Il carcere di Prato è al centro di un’indagine dopo due episodi violenti avvenuti il 4 giugno e il 5 luglio scorsi. Le tensioni hanno portato a nuove perquisizioni tra i detenuti, mentre gli inquirenti indagano anche su possibili complicità interne alla struttura. Il quadro che emerge riguarda resistenza, lesioni, danneggiamenti e l’uso illecito di dispositivi tecnologici all’interno della casa circondariale.
I disordini del 4 giugno e del 5 luglio: cronaca degli eventi
Il primo episodio risale al 4 giugno quando cinque detenuti – italiani, marocchini e libici – hanno minacciato gli agenti con frasi come “stasera si fa la guerra” o “si muore solo una volta, o noi o voi”. La situazione è degenerata rapidamente in una vera sommossa interna. Il secondo episodio si è verificato il 5 luglio nella sezione Media Sicurezza. Una decina di detenuti ha barricata la zona tentando di incendiare materiali presenti nella cella. Hanno usato spranghe e cacciaviti per sfondare cancelli con le brande come arieti improvvisati.
Gli agenti antisommossa sono intervenuti per riportare l’ordine dopo ore di tensione. Questi fatti mostrano una situazione critica dentro il carcere dove la sicurezza viene messa a dura prova da azioni violente dei reclusi.
Le accuse nel fascicolo d’indagine: resistenza, lesioni e danneggiamenti
L’inchiesta aperta dalla procura ipotizza diversi reati legati ai disordini: resistenza a pubblico ufficiale, lesioni personali causate agli agenti durante gli scontri e danneggiamenti alle strutture carcerarie. Oltre agli aspetti criminali diretti dei detenuti coinvolti nelle rivolte si indaga anche sulle modalità con cui questi episodi sono potuti accadere.
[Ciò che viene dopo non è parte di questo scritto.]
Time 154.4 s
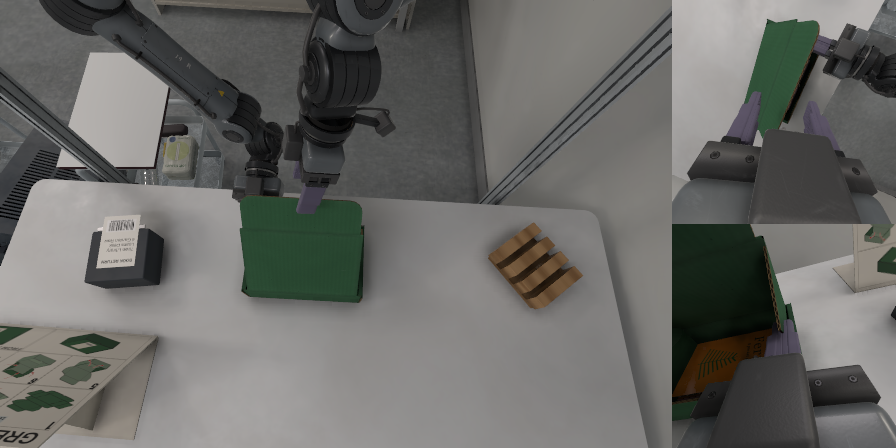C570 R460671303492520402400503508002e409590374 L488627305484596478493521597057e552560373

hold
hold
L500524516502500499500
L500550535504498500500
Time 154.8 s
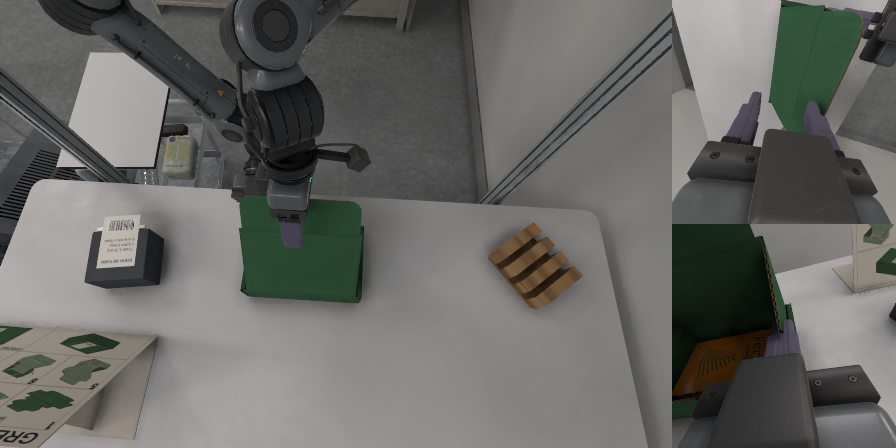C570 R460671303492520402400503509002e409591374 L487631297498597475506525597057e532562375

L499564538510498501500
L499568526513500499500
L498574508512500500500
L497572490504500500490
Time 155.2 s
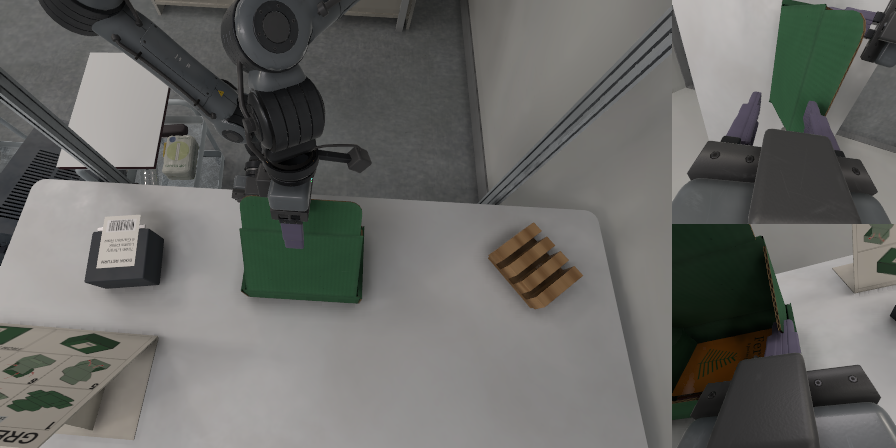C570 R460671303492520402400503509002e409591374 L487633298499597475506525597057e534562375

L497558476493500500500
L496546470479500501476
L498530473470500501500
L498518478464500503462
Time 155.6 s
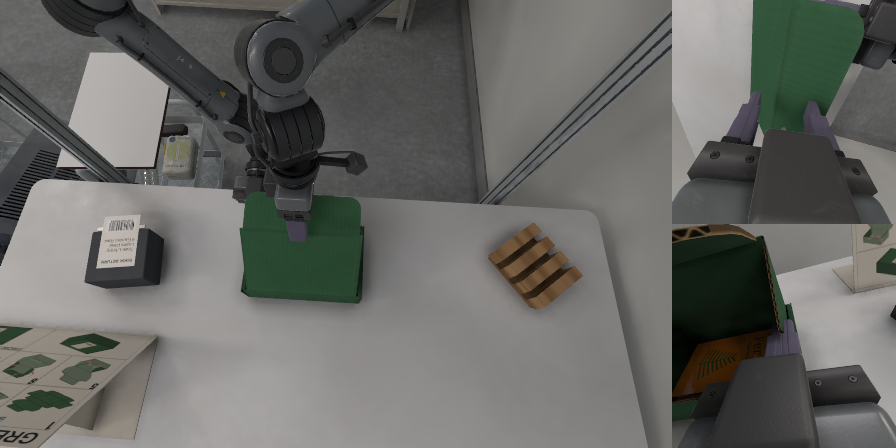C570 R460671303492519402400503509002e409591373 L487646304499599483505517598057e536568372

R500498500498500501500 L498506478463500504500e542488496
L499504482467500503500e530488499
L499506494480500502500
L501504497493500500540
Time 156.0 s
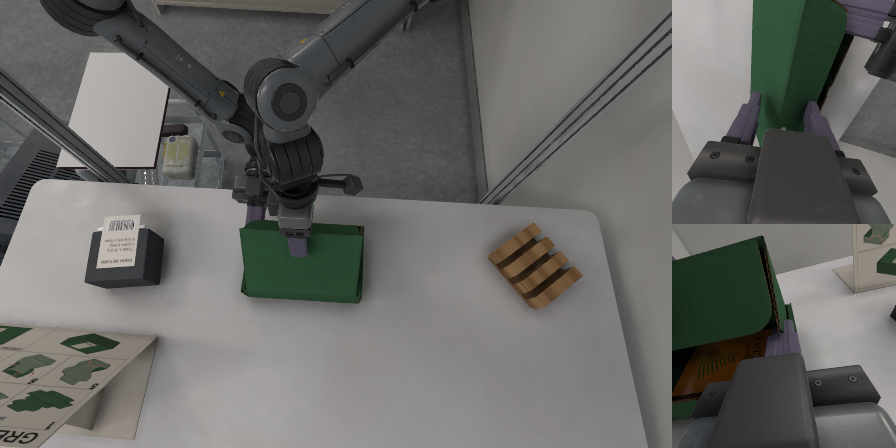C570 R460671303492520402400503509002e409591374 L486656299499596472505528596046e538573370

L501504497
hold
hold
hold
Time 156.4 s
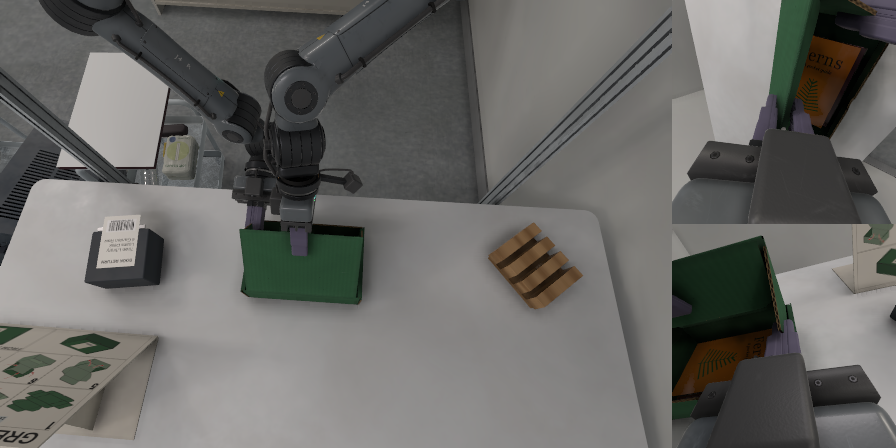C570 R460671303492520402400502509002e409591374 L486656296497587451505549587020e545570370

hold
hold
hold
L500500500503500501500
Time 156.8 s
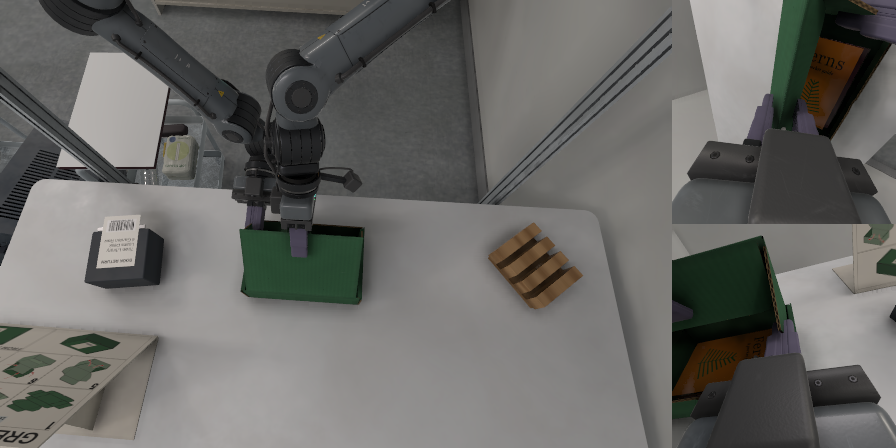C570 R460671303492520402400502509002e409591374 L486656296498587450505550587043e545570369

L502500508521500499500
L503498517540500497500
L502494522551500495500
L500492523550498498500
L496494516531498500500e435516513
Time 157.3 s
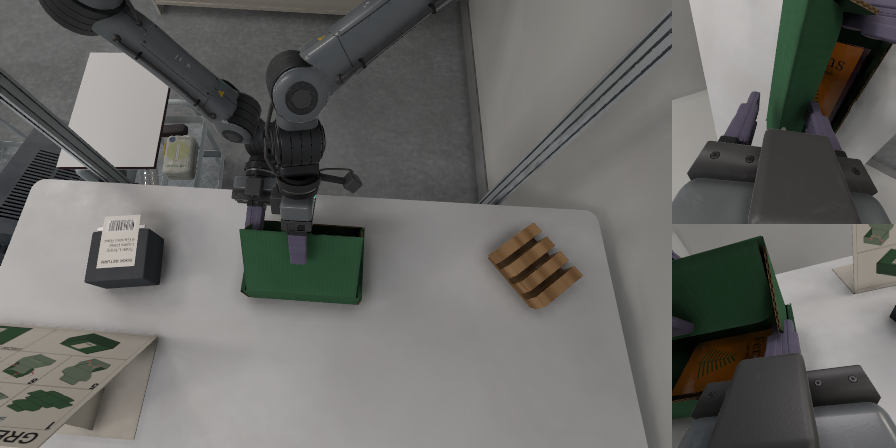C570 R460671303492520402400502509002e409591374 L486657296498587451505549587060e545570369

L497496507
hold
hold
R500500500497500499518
I magistrati vogliono capire se ci siano state condotte collusive da parte degli operatori penitenziari che avrebbero agevolato le azioni dei reclusi oppure non abbiano reagito adeguatamente alle prime avvisaglie delle sommosse.
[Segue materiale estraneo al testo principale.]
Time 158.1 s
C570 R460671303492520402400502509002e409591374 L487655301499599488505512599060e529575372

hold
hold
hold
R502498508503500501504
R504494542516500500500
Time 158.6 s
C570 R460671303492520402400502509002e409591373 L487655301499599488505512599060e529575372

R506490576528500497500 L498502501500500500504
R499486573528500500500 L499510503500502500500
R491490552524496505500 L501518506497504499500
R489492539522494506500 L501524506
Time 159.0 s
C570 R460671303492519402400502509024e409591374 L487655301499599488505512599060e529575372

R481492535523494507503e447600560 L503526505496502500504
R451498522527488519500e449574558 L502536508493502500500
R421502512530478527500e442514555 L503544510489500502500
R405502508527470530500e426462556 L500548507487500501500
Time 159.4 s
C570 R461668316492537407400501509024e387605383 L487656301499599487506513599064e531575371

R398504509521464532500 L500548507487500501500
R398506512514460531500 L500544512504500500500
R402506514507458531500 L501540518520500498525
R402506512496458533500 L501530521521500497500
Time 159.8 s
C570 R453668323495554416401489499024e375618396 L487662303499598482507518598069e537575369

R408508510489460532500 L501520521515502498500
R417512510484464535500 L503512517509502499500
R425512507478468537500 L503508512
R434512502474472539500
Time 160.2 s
Sospetti su polizia penitenziaria e richiesta d’intervento delle autorità esterne
Le indagini guardano con attenzione al ruolo svolto da alcuni appartenenti alla polizia penitenziaria all’interno della struttura carceraria. Viene valutata l’eventuale compiacenza o addirittura collaborazione con i detenuti durante le rivolte o nell’introduzione illegale di telefoni cellulari dentro il carcere.
La procura ha chiesto inoltre un intervento più deciso delle autorità esterne come prefetto e questore per rafforzare la sicurezza intorno alla casa circondariale ed evitare ulteriori problemi legati a traffici interni ed esterni.
Uso illecito dei telefoni cellulari: numerosi sequestri ma fenomeno ancora diffuso
Secondo quanto riferito dal procuratore Luca Tescaroli nell’ultimo anno sono stati sequestrati ben 41 telefoni cellulari insieme a tre schede sim e un router all’interno del carcere di Prato. Tuttavia dalle ultime rilevazioni emerge che nuovi dispositivi risultavano attivi anche nei giorni successivi alle maxi operazioni contro questo fenomeno illegale effettuate tra fine giugno ed inizio luglio.
I telefoni entrano sfruttando soprattutto la libertà concessa ai detenuti durante permessi esterni ma anche grazie ad alcune complicità interne fra gli agenti della polizia penitenziaria incaricati della sorveglianza quotidiana nelle sezioni detentive più sensibili come quella Alta Sicurezza dove uno dei prigionieri pubblicava foto della sua cella direttamente su TikTok usando proprio uno smartphone nascosto illegalmente dentro il carcere stesso.
Gestione delle comunicazioni fuori dal carcere attraverso complicita interne
Non solo ingressione fisica degli apparecchi ma dietro questa rete illegale c’è una gestione organizzata che coinvolge sia alcuni agenti corrotti sia persone fuori dalla struttura tramite permessi premio concessi senza controllo rigoroso. In questo modo vengono manovrati telefoni cellulari, router wireless ed altre forme comunicative verso l’esterno creando canali paralleli non autorizzati dall’amministrazione penitenziaria né dalle forze dell’ordine preposte al controllo interno.
Queste attività compromettono gravemente l’ordine carcerario oltre ad alimentare traffici criminali extra-murari difficili da monitorare senza interventi mirati sulla vigilanza interna.
L’inchiesta prosegue quindi tra verifiche approfondite sui comportamenti interni, controlli serrati sulle tecnologie proibite introdotte illegalmente dai reclusi, fino ad arrivare eventualmente a misure restrittive maggiori sull’organizzazione interna dell’amministrazione del carcere.